A Coast Guard employee working with CBP's Office of Field Operations checks the temperature of a traveler at Dulles airport who has recently been to Guinea, Sierra Leone or Liberia. A Coast Guard employee working with CBP's Office of Field Operations checks the temperature of a traveler at Dulles airport who has recently been to Guinea, Sierra Leone or Liberia. Josh Denmark/ Customs and Border Protection

The Homeland Security Department announced new travel restrictions for travelers from Ebola-stricken countries Tuesday, but the measures will likely do little to keep the virus out of the United States.

All passengers traveling from Liberia, Sierra Leone, and Guinea will now have to come into the U.S. through five major airports: Dulles International Airport in Virginia; Newark Liberty International Airport; John F. Kennedy International Airport in New York; Chicago O'Hare International Airport; and Hartsfield-Jackson Atlanta International Airport.

These airports implemented tighter screening measures for individuals traveling from the three affected countries last week, including taking the temperature of all passengers and submitting them to additional questioning. All travelers whose journeys originated in the three countries will now be subject to these added protocols, Homeland Security Secretary Jeh Johnson wrote in a release Tuesday.

Ninety-four percent of the approximately 150 travelers coming to the U.S. each day from the three countries were already entering the country through the five airports with tight screening measures. The new restrictions apply to an additional nine or so passengers.

The new measures will begin Wednesday.

The additional screenings could calm some of the panic that has gripped the U.S. following the diagnosis of the first case of Ebola in the U.S. on September 28, and it's possible they may catch cases before they enter the country. But the nature of the disease limits the power of such preventive measures.

These additional screening protocols would not actually have prevented the entry of Thomas Eric Duncan—who died Oct. 8 from Ebola—into the country.

When Duncan arrived in Dallas on Sept. 20, he had no fever and answered in the negative to questions of whether he had contact with Ebola patients in his native Liberia. He did not begin to develop symptoms until about four days after his arrival.

The 21-day incubation period of the virus means that individuals traveling from the affected countries may have been infected but not yet be experiencing a temperature or other symptoms.
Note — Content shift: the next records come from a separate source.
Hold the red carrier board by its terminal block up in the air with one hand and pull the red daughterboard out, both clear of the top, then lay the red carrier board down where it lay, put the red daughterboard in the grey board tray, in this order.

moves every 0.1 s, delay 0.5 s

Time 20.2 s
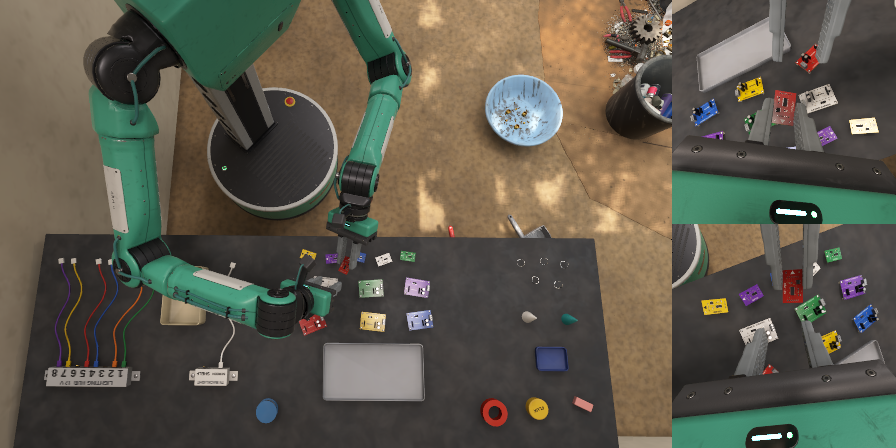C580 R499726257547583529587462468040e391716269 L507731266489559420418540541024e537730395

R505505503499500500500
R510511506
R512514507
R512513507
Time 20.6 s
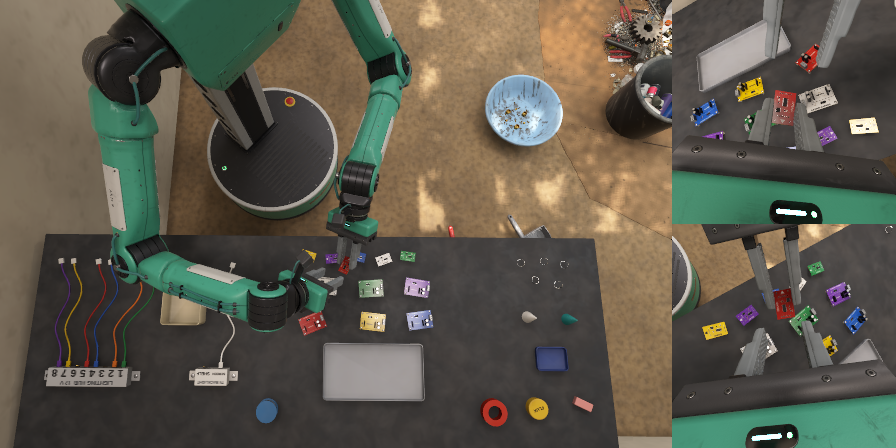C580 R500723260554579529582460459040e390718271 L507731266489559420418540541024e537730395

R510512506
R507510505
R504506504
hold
On the flip side, many may show a fever and be detained, but not have Ebola.

Of the 36,000 travelers who left the three countries since exit screenings began in August, 77 were stopped due to symptoms such as fever, the CDC said earlier this month. None ended up having Ebola; many were diagnosed with malaria, which is prevalent in West Africa.

Since the additional screening began at U.S. airports last week, 28 individuals were given the public-health assessment, and four were transported to a medical facility, according to data from DHS. No individual screened has tested positive for Ebola.

Historical precedent does not give much hope for the success of airport screening measures against diseases. Studies have shown that similar screenings during the SARS outbreak in 2003, and the influenza (H1N1) pandemic in Japan and Australia in 2009, were not found to be effective at identifying cases.

"It's like looking for a needle in 10,000 haystacks," said Joshua Michaud, associate director of global health policy at the Kaiser Family Foundation. "It's very unlikely that you would find a case through screening measures at the borders."

Despite calls from Republican lawmakers to stop flights from Ebola-stricken countries, top health officials have maintained that a complete travel ban would be detrimental to the fight against Ebola. Officials maintain that the best way to control the spread of the disease is by being able to track who is entering the U.S., as well as contact-tracing to find anyone an infected individual may have been in contact with.

There are currently no direct flights to the U.S. from the West African countries, so trying to stop individuals from entering through other countries would be extremely resource-intensive and ultimately unsuccessful, top health officials say. And such restrictions would harm efforts to stop the epidemic in affected countries.

"The best way to protect ourselves is not to seal off these countries but to provide the kinds of services so the disease is contained there," said CDC Director Thomas Frieden at the beginning of October. "The only way to get to zero risk is to stop it there."